Yes, I understand that for gameplay purposes we can't (and shouldn't) be focusing on complete realism. What I meant is comparative realism.

For example, if guns have different ranges altogether than in real life, it's completely acceptable. Assault rifles generally have effective ranges of 200-300 meters, and one tile in the game doesn't seem to be larger than 1 meter, but it would be silly for pistols to almost always hit up to 30 tiles and rifles to almost always hit up to 200 tiles, as maps aren't that large, and if they were, gameplay would be too slow. We understand that it's an abstraction for gameplay purposes.
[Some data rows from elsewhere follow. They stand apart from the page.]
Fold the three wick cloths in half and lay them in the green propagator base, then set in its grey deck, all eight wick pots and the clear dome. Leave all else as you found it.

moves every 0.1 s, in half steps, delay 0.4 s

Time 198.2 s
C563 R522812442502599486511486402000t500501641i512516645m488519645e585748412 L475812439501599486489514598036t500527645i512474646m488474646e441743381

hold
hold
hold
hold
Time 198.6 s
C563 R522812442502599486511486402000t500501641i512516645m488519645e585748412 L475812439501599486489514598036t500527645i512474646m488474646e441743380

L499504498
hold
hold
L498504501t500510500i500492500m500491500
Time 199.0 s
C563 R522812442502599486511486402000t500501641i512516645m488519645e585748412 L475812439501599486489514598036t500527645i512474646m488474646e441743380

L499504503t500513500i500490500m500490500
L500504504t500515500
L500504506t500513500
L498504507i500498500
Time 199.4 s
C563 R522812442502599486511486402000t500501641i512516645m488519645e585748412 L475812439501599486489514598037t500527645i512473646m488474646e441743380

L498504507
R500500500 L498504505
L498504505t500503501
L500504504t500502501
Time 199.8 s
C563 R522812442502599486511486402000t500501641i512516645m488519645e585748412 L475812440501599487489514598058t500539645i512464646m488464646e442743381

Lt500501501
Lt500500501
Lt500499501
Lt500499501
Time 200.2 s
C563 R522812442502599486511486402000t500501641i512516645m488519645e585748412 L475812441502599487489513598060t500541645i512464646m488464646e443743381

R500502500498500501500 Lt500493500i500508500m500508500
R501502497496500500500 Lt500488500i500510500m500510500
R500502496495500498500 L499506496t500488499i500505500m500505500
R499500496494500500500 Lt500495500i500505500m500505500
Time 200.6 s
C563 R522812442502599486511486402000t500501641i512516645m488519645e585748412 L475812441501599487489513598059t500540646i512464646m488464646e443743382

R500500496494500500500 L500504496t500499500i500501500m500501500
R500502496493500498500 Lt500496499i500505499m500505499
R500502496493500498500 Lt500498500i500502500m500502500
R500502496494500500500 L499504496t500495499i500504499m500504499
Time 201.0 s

Yet if pistols and submachineguns had the exact same range and accuracy as sniper rifles, that would break immersion, as sniper rifles are specifically designed to have much bigger ranges, and they have disadvantages in other areas because they had do sacrifice speed, weight, etc. for that added range. This is what I mean with arguing that an aircraft which was specifically designed to have longer ranges than helicopters, should have at least somewhat longer range than helicopters.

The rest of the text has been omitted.